The arrays are assumed to be two-dimensional, contiguous in memory and have equal size. The size of the smallest array is used.

template <typename T1, typename T2> py::array_t<int64_t> confusion_matrix_score_runs(const py::array_t<T1>& y, const py::array_t<T2>& score, const T2 threshold, const int obs_axis)

Where T1 is one of bool, int, int64_t, float, double and T2 is float or double.

Compute the confusion matrix given true labels y and classifier scores score.

Parameters:
  • y – true labels

  • score – classifier scores

  • threshold – inclusive classification threshold

  • obs_axis – the axis containing the observations beloning to the same run, e.g. 0 when a column contains the scores/labels for a single run.

Raises:

runtime_error – if an array is not aligned or not contiguous.

The arrays are assumed to be two-dimensional, contiguous in memory and have equal size. The size of the smallest array is used.

Binary Metrics

The binary metrics functions only operate on confusion matrices.

py::array_t<double> binary_metrics(const py::array_t<int64_t>& conf_mat, const double fill)

Computes the following metrics where [i] indicates the i’th value in the array.

  • [0] neg.precision aka Negative Predictive Value (NPV)

  • [1] pos.precision aka Positive Predictive Value (PPV)

  • [2] neg.recall aka True Negative Rate (TNR) aka Specificity

  • [3] pos.recall aka True Positive Rate (TPR) aka Sensitivity

  • [4] neg.f1 score

  • [5] pos.f1 score

  • [6] False Positive Rate (FPR)

  • [7] False Negative Rate (FNR)

  • [8] Accuracy

  • [9] MCC

Parameters:
  • conf_mat – confusion matrix

  • fill – value to set when computed metric will be undefined

Raises:

runtime_error – if an array is not aligned or not contiguous.

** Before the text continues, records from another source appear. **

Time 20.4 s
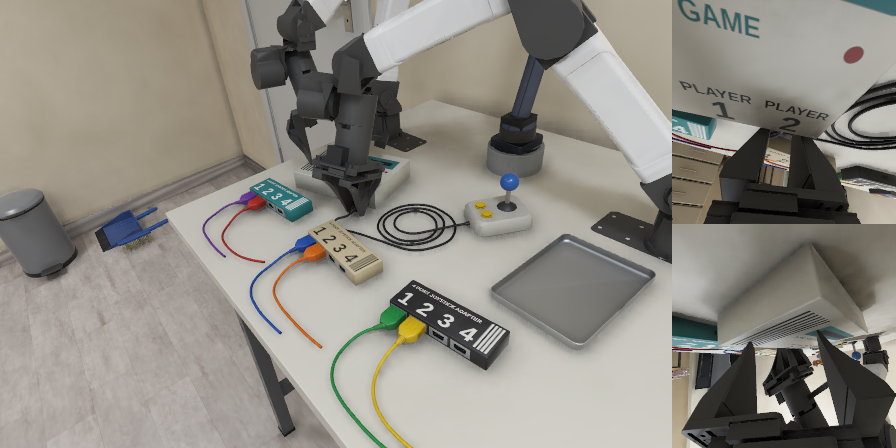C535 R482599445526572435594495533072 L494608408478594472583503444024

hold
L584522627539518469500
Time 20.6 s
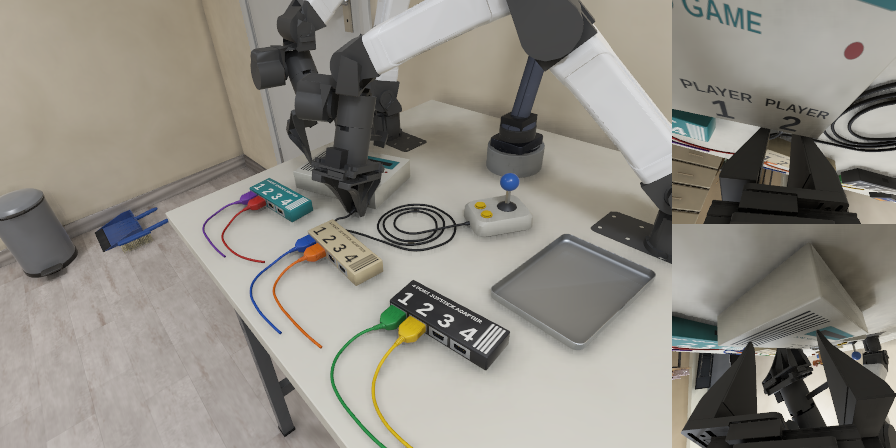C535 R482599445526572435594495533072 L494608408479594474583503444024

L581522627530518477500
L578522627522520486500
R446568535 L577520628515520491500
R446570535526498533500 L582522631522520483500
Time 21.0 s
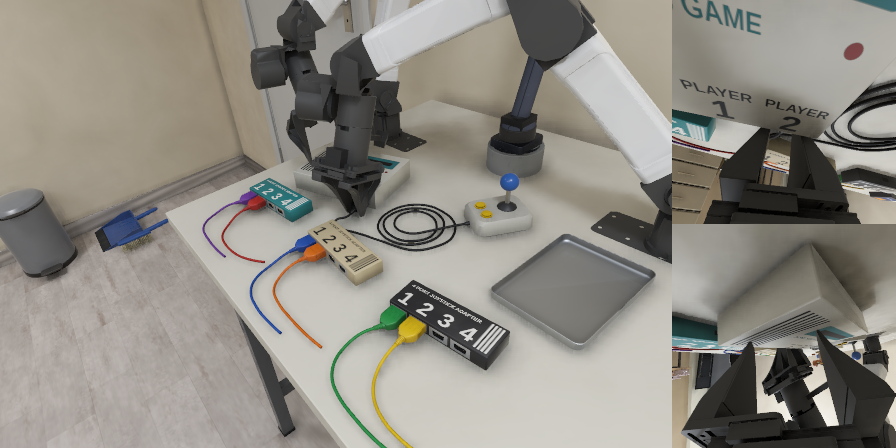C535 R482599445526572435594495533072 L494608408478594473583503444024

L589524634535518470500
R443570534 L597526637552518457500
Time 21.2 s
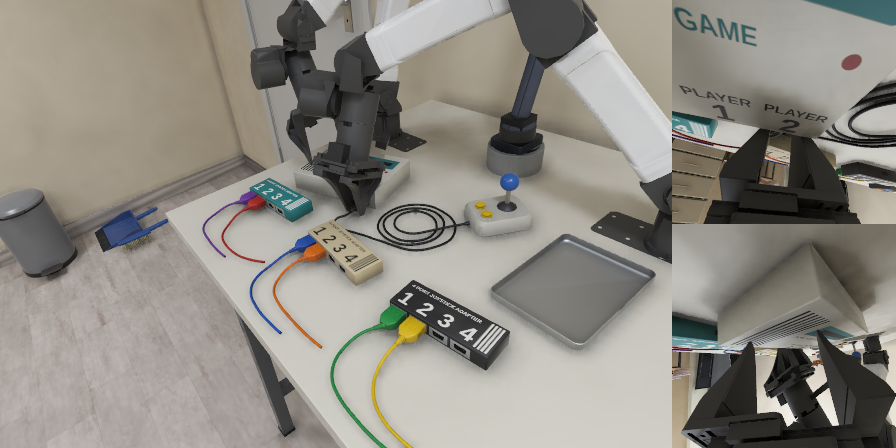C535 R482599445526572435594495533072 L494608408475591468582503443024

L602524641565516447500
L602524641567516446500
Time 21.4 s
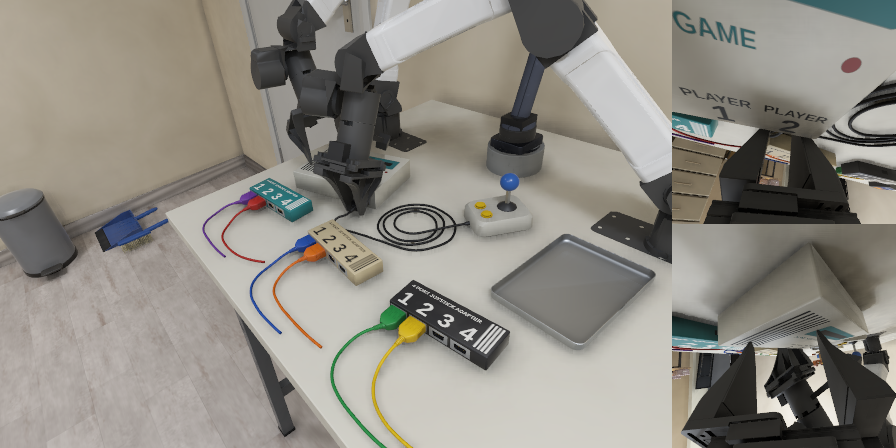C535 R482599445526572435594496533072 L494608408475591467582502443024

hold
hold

conf_mat should be aligned and contiguous.

py::array_t<double> binary_metrics_2d(const py::array_t<int64_t>& conf_mat, const double fill)

Computes the following metrics where [i] indicates the i’th column in the array.

  • [0] neg.precision aka Negative Predictive Value (NPV)

  • [1] pos.precision aka Positive Predictive Value (PPV)

  • [2] neg.recall aka True Negative Rate (TNR) aka Specificity

  • [3] pos.recall aka True Positive Rate (TPR) aka Sensitivity

  • [4] neg.f1 score

  • [5] pos.f1 score

  • [6] False Positive Rate (FPR)

  • [7] False Negative Rate (FNR)

  • [8] Accuracy

  • [9] MCC

Parameters:
  • conf_mat – confusion matrix

  • fill – value to set when computed metric will be undefined

Raises:

runtime_error – if an array is not aligned or not C-contiguous.

conf_mat should be aligned and C-contiguous and have shape (N, 4).

py::array_t<double> binary_metrics_flattened(const py::array_t<int64_t>& conf_mat, const double fill)

Computes the following metrics where [i] indicates the i’th column in the array.

  • [0] neg.precision aka Negative Predictive Value (NPV)

  • [1] pos.precision aka Positive Predictive Value (PPV)

  • [2] neg.recall aka True Negative Rate (TNR) aka Specificity

  • [3] pos.recall aka True Positive Rate (TPR) aka Sensitivity

  • [4] neg.f1 score

  • [5] pos.f1 score

  • [6] False Positive Rate (FPR)

  • [7] False Negative Rate (FNR)

  • [8] Accuracy

  • [9] MCC

Parameters:
  • conf_mat – confusion matrix

  • fill – value to set when computed metric will be undefined

Raises:

runtime_error – if an array is not aligned or not contiguous.

conf_mat should be aligned and contiguous and have shape (N * 4).